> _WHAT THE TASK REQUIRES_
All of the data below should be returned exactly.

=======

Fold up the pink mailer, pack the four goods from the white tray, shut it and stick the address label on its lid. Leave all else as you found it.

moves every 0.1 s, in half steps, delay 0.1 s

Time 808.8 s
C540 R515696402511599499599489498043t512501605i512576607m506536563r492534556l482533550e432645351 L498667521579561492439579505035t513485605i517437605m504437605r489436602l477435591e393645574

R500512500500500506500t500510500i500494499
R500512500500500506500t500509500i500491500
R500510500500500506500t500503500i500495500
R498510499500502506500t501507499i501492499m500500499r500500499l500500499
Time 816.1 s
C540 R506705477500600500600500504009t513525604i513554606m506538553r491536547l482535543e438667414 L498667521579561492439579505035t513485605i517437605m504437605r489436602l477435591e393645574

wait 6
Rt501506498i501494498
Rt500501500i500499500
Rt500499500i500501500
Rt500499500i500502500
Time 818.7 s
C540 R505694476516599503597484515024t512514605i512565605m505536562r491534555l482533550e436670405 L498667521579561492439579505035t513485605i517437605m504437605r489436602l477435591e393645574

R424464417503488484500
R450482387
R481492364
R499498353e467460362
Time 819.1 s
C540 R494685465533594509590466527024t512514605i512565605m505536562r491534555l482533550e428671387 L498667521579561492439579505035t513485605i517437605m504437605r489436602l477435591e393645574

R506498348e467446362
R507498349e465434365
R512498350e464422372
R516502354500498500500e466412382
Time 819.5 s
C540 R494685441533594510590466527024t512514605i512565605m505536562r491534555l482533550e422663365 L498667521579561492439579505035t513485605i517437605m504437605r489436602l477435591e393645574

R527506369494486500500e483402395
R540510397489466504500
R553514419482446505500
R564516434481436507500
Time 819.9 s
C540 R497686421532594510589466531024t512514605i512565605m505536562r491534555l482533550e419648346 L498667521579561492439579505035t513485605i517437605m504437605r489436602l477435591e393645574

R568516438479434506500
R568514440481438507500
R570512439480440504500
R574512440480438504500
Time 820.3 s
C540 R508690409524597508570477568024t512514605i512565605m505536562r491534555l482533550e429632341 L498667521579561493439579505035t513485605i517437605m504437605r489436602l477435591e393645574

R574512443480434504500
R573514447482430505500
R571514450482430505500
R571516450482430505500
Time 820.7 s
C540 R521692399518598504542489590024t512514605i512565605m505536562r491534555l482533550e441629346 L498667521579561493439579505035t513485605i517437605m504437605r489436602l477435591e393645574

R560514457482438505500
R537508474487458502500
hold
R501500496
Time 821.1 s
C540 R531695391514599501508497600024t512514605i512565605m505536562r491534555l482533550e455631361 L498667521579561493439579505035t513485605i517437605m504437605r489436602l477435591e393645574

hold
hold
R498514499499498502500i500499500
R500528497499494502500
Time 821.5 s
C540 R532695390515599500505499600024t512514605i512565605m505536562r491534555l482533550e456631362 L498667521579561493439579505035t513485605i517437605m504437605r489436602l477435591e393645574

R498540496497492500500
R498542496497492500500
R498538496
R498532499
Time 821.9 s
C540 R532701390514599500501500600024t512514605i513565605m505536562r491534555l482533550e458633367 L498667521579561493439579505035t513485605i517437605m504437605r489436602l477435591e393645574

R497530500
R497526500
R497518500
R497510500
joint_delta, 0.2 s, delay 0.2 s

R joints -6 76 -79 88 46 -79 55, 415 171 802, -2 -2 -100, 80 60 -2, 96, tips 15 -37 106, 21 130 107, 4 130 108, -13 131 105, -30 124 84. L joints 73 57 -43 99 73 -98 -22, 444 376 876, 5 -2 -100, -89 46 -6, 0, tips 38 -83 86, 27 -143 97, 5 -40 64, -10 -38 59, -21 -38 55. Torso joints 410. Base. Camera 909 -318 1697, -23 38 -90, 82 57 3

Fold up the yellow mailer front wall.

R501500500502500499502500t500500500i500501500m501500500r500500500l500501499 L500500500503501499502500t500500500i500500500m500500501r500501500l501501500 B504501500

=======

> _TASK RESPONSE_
Fold up the pink mailer, pack the four goods from the white tray, shut it and stick the address label on its lid. Leave all else as you found it.

moves every 0.1 s, in half steps, delay 0.1 s

Time 808.8 s
C540 R515696402511599499599489498043t512501605i512576607m506536563r492534556l482533550e432645351 L498667521579561492439579505035t513485605i517437605m504437605r489436602l477435591e393645574

R500512500500500506500t500510500i500494499
R500512500500500506500t500509500i500491500
R500510500500500506500t500503500i500495500
R498510499500502506500t501507499i501492499m500500499r500500499l500500499
Time 816.1 s
C540 R506705477500600500600500504009t513525604i513554606m506538553r491536547l482535543e438667414 L498667521579561492439579505035t513485605i517437605m504437605r489436602l477435591e393645574

wait 6
Rt501506498i501494498
Rt500501500i500499500
Rt500499500i500501500
Rt500499500i500502500
Time 818.7 s
C540 R505694476516599503597484515024t512514605i512565605m505536562r491534555l482533550e436670405 L498667521579561492439579505035t513485605i517437605m504437605r489436602l477435591e393645574

R424464417503488484500
R450482387
R481492364
R499498353e467460362
Time 819.1 s
C540 R494685465533594509590466527024t512514605i512565605m505536562r491534555l482533550e428671387 L498667521579561492439579505035t513485605i517437605m504437605r489436602l477435591e393645574

R506498348e467446362
R507498349e465434365
R512498350e464422372
R516502354500498500500e466412382
Time 819.5 s
C540 R494685441533594510590466527024t512514605i512565605m505536562r491534555l482533550e422663365 L498667521579561492439579505035t513485605i517437605m504437605r489436602l477435591e393645574

R527506369494486500500e483402395
R540510397489466504500
R553514419482446505500
R564516434481436507500
Time 819.9 s
C540 R497686421532594510589466531024t512514605i512565605m505536562r491534555l482533550e419648346 L498667521579561492439579505035t513485605i517437605m504437605r489436602l477435591e393645574

R568516438479434506500
R568514440481438507500
R570512439480440504500
R574512440480438504500
Time 820.3 s
C540 R508690409524597508570477568024t512514605i512565605m505536562r491534555l482533550e429632341 L498667521579561493439579505035t513485605i517437605m504437605r489436602l477435591e393645574

R574512443480434504500
R573514447482430505500
R571514450482430505500
R571516450482430505500
Time 820.7 s
C540 R521692399518598504542489590024t512514605i512565605m505536562r491534555l482533550e441629346 L498667521579561493439579505035t513485605i517437605m504437605r489436602l477435591e393645574

R560514457482438505500
R537508474487458502500
hold
R501500496
Time 821.1 s
C540 R531695391514599501508497600024t512514605i512565605m505536562r491534555l482533550e455631361 L498667521579561493439579505035t513485605i517437605m504437605r489436602l477435591e393645574

hold
hold
R498514499499498502500i500499500
R500528497499494502500
Time 821.5 s
C540 R532695390515599500505499600024t512514605i512565605m505536562r491534555l482533550e456631362 L498667521579561493439579505035t513485605i517437605m504437605r489436602l477435591e393645574

R498540496497492500500
R498542496497492500500
R498538496
R498532499
Time 821.9 s
C540 R532701390514599500501500600024t512514605i513565605m505536562r491534555l482533550e458633367 L498667521579561493439579505035t513485605i517437605m504437605r489436602l477435591e393645574

R497530500
R497526500
R497518500
R497510500
joint_delta, 0.2 s, delay 0.2 s

R joints -6 76 -79 88 46 -79 55, 415 171 802, -2 -2 -100, 80 60 -2, 96, tips 15 -37 106, 21 130 107, 4 130 108, -13 131 105, -30 124 84. L joints 73 57 -43 99 73 -98 -22, 444 376 876, 5 -2 -100, -89 46 -6, 0, tips 38 -83 86, 27 -143 97, 5 -40 64, -10 -38 59, -21 -38 55. Torso joints 410. Base. Camera 909 -318 1697, -23 38 -90, 82 57 3

Fold up the yellow mailer front wall.

R501500500502500499502500t500500500i500501500m501500500r500500500l500501499 L500500500503501499502500t500500500i500500500m500500501r500501500l501501500 B504501500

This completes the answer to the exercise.